Morphism, product, coproduct operator precedence and associativity

Question

I am writing a parser that will parse a simple functional toy language.
I'm having tough time with operator precedence and associativity of morphism, product and coproduct operators.

My toy language looks a tiny bit like Haskell. Example for context:

let point: (int, int) = (0, 0)         // product
let either: (int | str) = "hello"      // coproduct
let increment: int -> int = a -> a + 1 // morphism

In parsing types, I have a hard time deciding if the binary infix morphism operator -> should be right or left associative. The binary infix functional composition operator . is right associative if I'm not mistaken; maybe it's the same with this operator too?

Should int -> int -> int be parsed as (int -> int) -> int or int -> (int -> int)?

What is the precedence of this operator in relation with the binary infix product and coproduct operators (,, |)?

Right now I have the following priorities (from highest to lowest):

• morphism
• product
• coproduct

This means that in absence of round grouping parenthesis (...) the language behaves as follows:

The product str, int -> int, str gets parsed as str, (int -> int), str.
The coproduct int | str -> int | str has the same effect int | (str -> int) | str.
And str, int -> int | int gets parsed as (str, (int -> int) | int).

Is that correct or am I doing something wrong?

Reasons why this is a valid question

I apologise but I'm avoiding getting flagged when this is a good question because:

1. I could not find resources that explain how these three operators are related to each other, in which way, precedence and associativity.
2. I can't split the question in smaller questions because a change in the general behaviour of one of those things will affect the others significantly.
3. This is a programming related question since it is about abstract syntax tree generation of a programming language.
4. I haven't found similar questions regarding these operators in here (maybe I'm using the wrong keywords).
5. Other people might stumble upon the same problem when making a parser.
6. It doesn't look like it's opinion based to me.

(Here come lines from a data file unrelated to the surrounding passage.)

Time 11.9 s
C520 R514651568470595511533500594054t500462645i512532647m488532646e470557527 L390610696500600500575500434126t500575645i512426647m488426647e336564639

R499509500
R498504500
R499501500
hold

So please consider leaving a comment to tell me how I should improve the question.

Answer 1

There is a good reason for associativity rules in Haskell. They follow the idea of the currying adjunction. A function of two arguments is isomorphic to a function returning a function. So (a, b) -> c is curried to a -> (b -> c). This is why a->b->c is interpreted as a function returning a function and not (a->b)->c, which would be a function taking a function as an argument. Conversely, for function application we parse f g h as f taking two arguments f and g. So function application is left associative, (f g) h: f acting on g produces a function that subsequently acts on h. As for products and coproducts, they are just treated like multiplication and addition with the usual precedence rules. Incidentally, a->b corresponds to the exponential b to the power of a, which also makes sense as far as associativity goes.